Это — маленький колымский этюд, одно из стеклышек к неизвестной еще мозаике. Таков же рассказ «Одиночный замер», где обессилевшему заключенному Дугаеву, не выполняющему норм в бригаде, предлагают «исправиться» — выполнить норму в одиночку. В итоге, грузя и таская тачку целый день, он выполняет свой план всего на 25 процентов. Солдаты ведут его «за конбазу, откуда по ночам доносилось отдаленное стрекотание тракторов» — место расстрела. Заключительная фраза рассказа суха и оттого еще более трагична: «Дугаев пожалел, что напрасно проработал, напрасно промучился этот последний день…»
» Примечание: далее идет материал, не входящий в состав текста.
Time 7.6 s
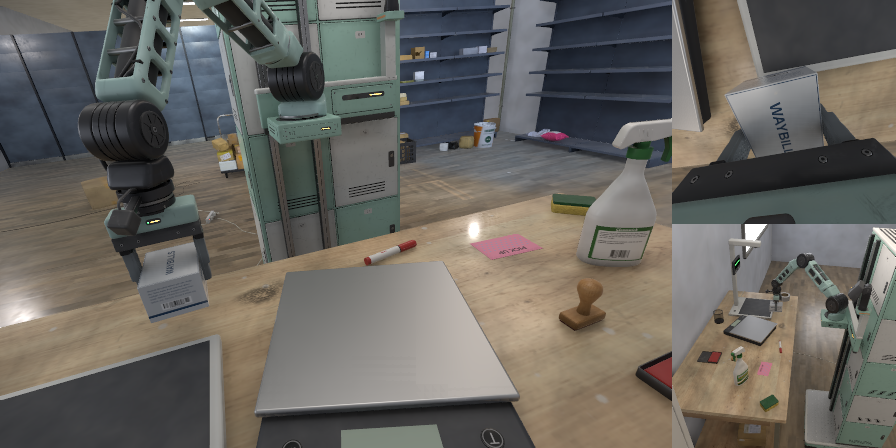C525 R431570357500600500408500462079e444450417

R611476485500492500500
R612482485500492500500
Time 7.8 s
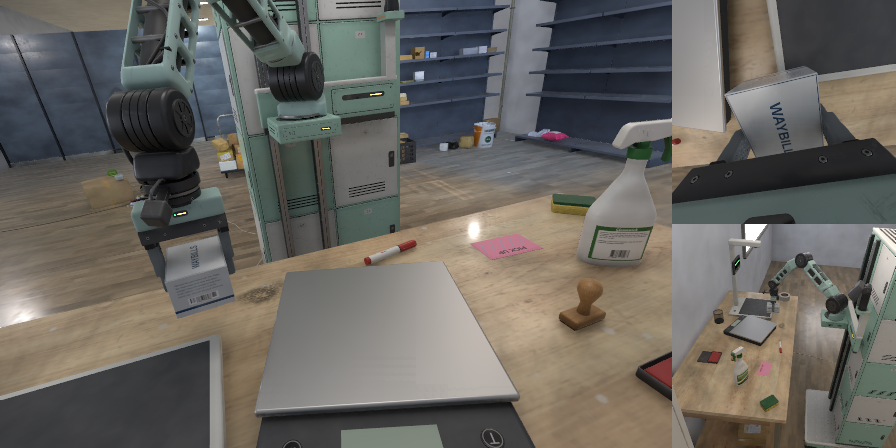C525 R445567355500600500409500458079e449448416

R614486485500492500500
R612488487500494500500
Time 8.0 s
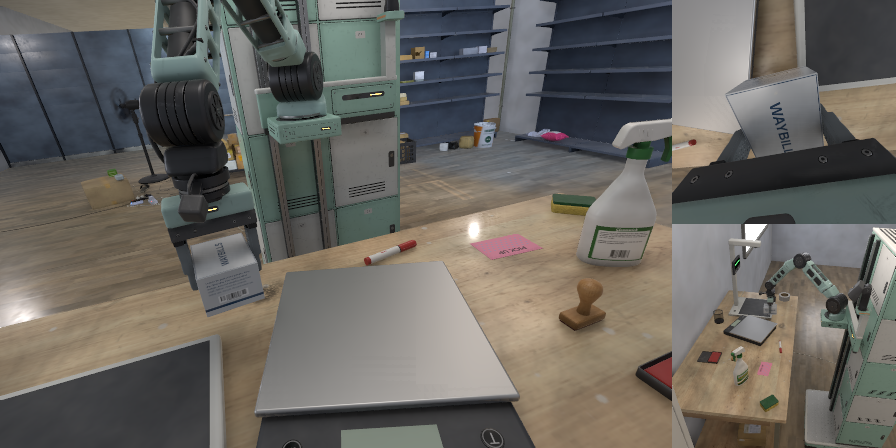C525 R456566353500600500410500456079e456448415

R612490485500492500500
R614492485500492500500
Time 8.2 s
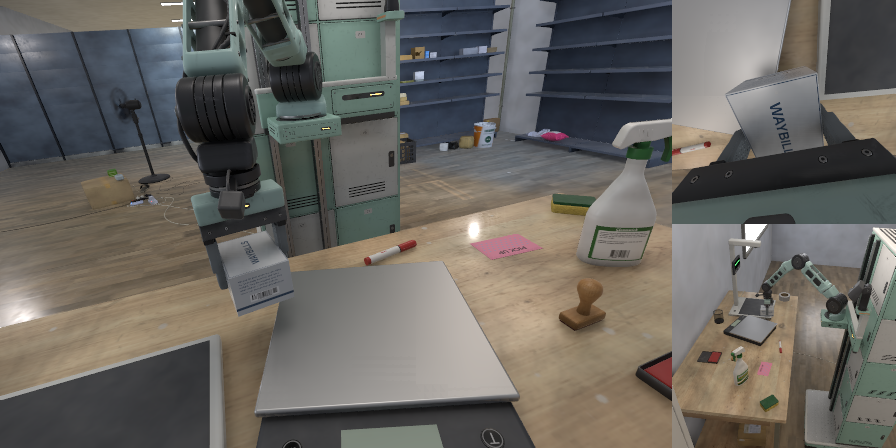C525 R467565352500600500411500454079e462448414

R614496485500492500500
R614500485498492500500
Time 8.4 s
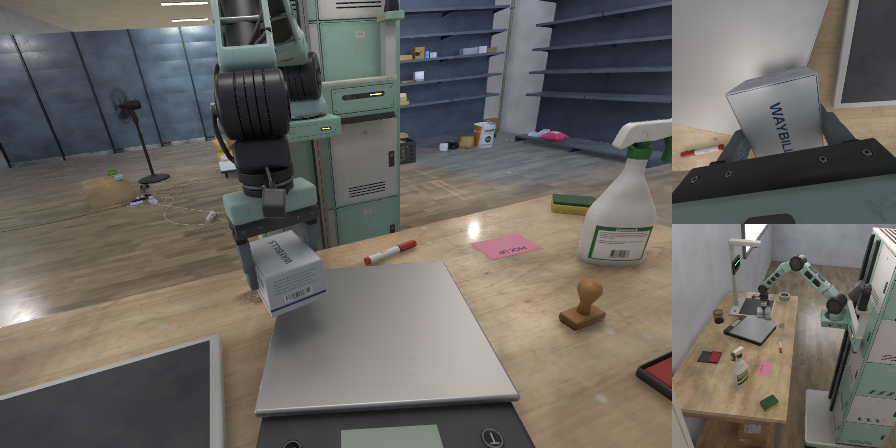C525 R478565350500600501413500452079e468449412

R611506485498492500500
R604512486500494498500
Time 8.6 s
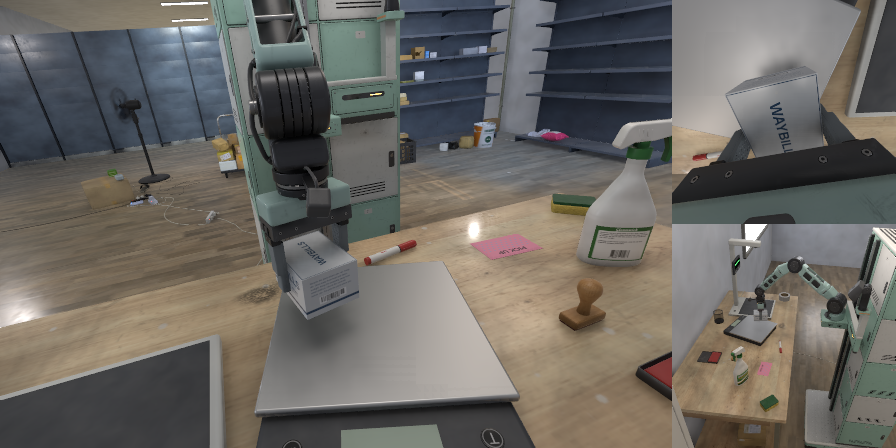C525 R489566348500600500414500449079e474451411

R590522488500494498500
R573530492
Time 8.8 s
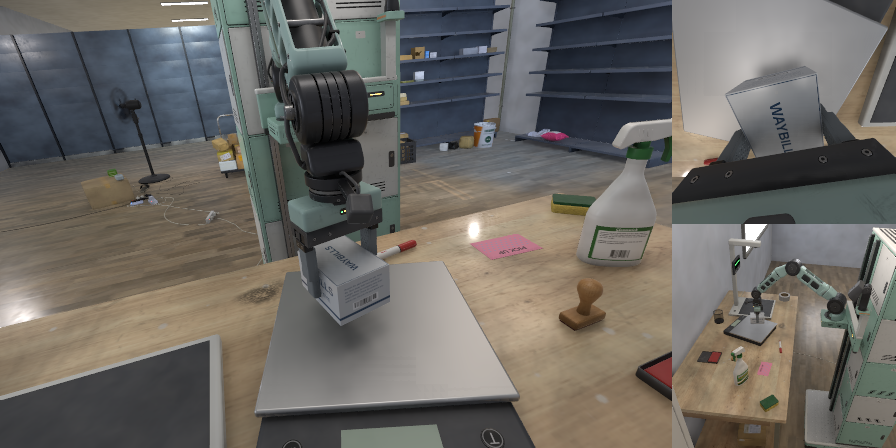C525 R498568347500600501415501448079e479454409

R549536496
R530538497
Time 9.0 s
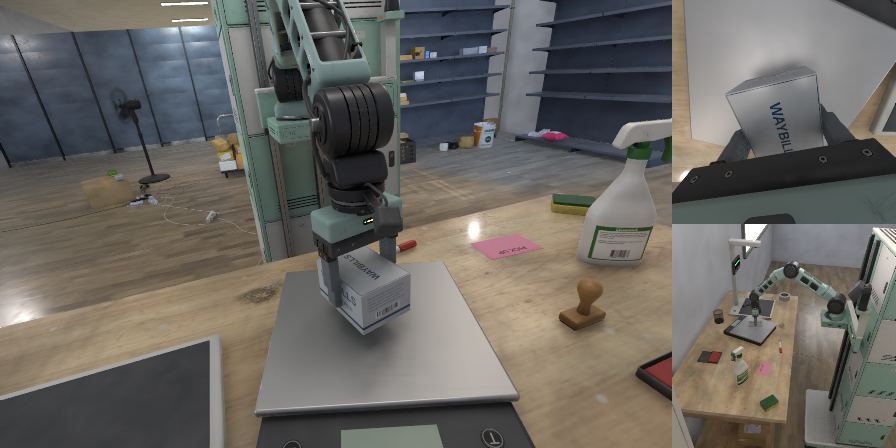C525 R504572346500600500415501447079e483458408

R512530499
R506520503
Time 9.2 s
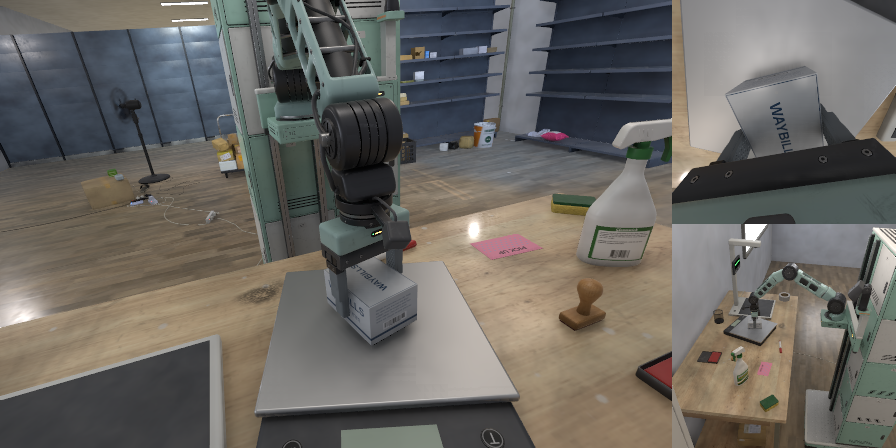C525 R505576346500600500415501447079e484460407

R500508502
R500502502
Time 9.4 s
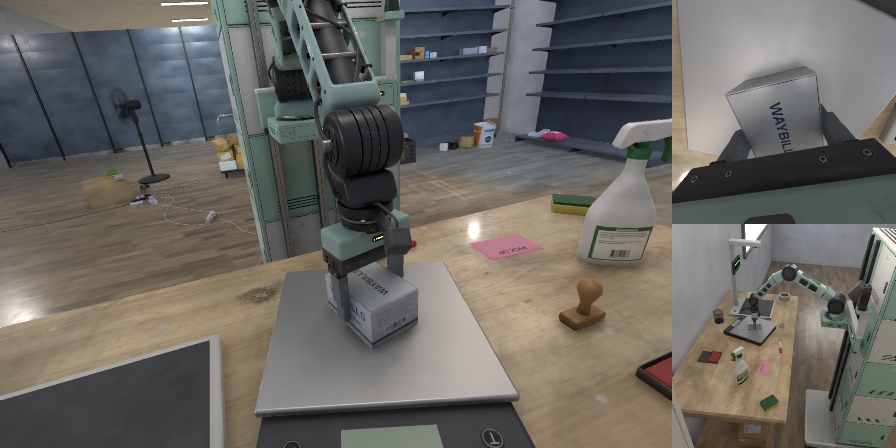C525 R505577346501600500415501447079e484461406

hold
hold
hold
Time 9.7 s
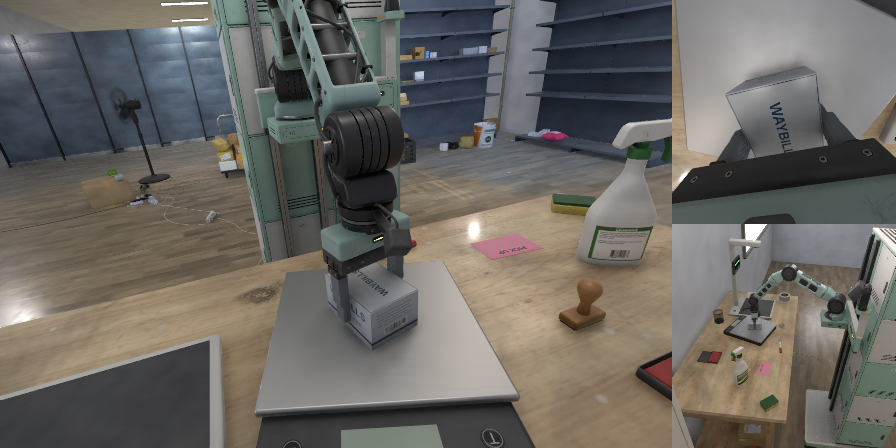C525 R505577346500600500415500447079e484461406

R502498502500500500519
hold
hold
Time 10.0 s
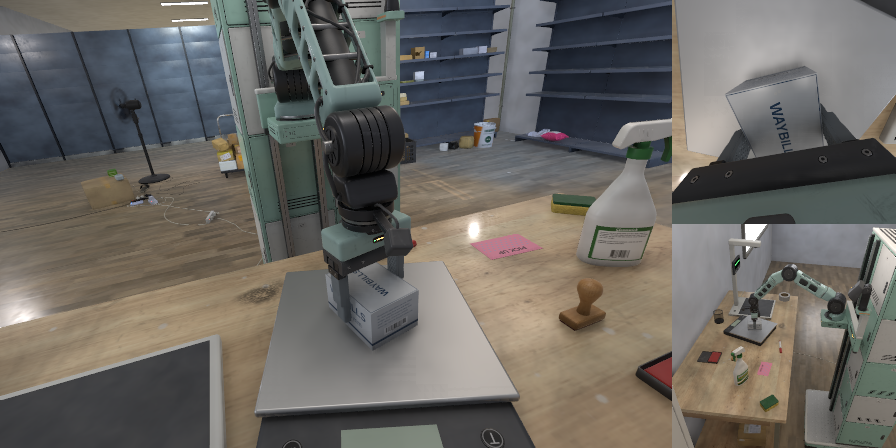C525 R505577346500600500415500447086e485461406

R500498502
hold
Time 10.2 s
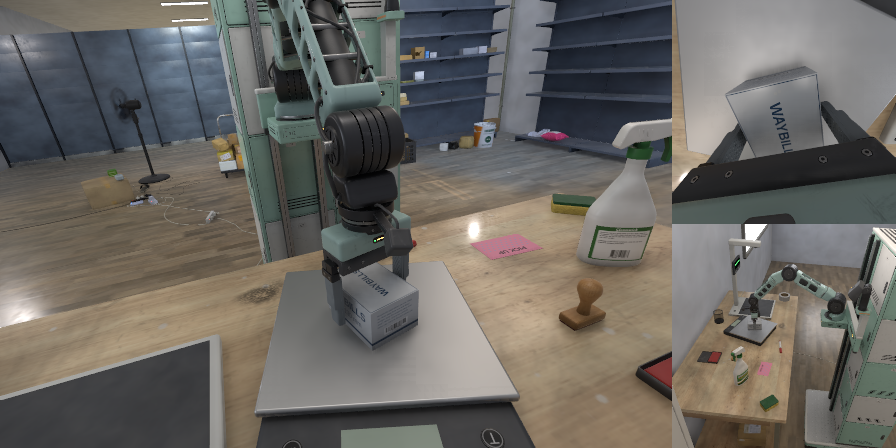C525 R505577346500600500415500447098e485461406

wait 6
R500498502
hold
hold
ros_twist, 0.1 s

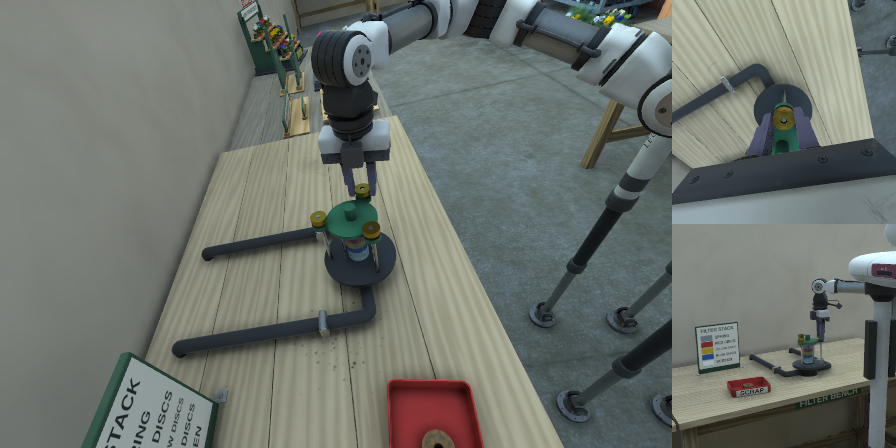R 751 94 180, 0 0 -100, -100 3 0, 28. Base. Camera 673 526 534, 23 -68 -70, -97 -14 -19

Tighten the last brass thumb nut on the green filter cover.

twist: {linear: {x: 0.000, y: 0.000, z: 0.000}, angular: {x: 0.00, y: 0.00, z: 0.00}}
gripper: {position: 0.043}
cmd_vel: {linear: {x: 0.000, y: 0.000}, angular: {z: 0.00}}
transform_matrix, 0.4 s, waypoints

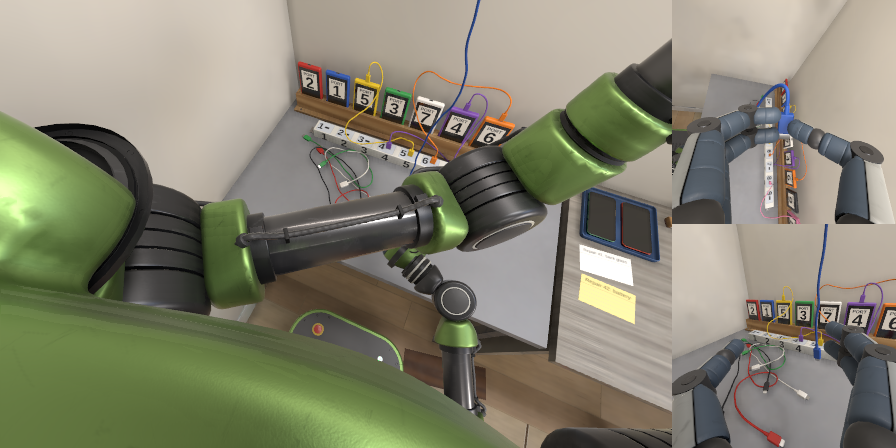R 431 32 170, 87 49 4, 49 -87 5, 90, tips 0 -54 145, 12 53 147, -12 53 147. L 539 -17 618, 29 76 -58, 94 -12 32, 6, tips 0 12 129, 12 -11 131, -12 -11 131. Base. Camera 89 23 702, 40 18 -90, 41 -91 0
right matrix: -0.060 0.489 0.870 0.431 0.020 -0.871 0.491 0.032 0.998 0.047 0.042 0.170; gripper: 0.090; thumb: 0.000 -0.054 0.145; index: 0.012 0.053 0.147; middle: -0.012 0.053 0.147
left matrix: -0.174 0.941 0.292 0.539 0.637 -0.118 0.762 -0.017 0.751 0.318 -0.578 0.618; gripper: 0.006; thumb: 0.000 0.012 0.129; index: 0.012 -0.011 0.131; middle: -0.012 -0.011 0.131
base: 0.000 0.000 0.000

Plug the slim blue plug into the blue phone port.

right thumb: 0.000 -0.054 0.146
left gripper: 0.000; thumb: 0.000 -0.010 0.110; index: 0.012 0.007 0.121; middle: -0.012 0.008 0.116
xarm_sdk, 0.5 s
Рассказ «Заклинатель змей», как и «На представку», — о другой, столь же неотвратимо гибельной стороне Колымы — о всесилии блатарей. Интеллигент по фамилии Платонов («говорящая» фамилия — Платон, идеалист, философ) вынужден за миску супа «тискать романы», то есть пересказывать разные занимательные литературные истории хозяину барака блатарей — тупому и злобному пахану. Ниже этой степени унижения для интеллигента может быть только чесание пяток у того же пахана. Платонов утешается тем, что стал «заклинателем змей». Автор не осуждает его, он говорит: «Голодному человеку можно простить многое, очень многое». В рассказе «На представку» блатари играют в карты — когда нет денег, в долг, на представленные вещи. Если своих вещей не оказывается, можно снять с любого «фраера». Свой свитер герой рассказа Гаркунов отказался снимать категорически — «только с кожей». Его тут же убили, пырнули ножом, и свитер пошел «на представку»…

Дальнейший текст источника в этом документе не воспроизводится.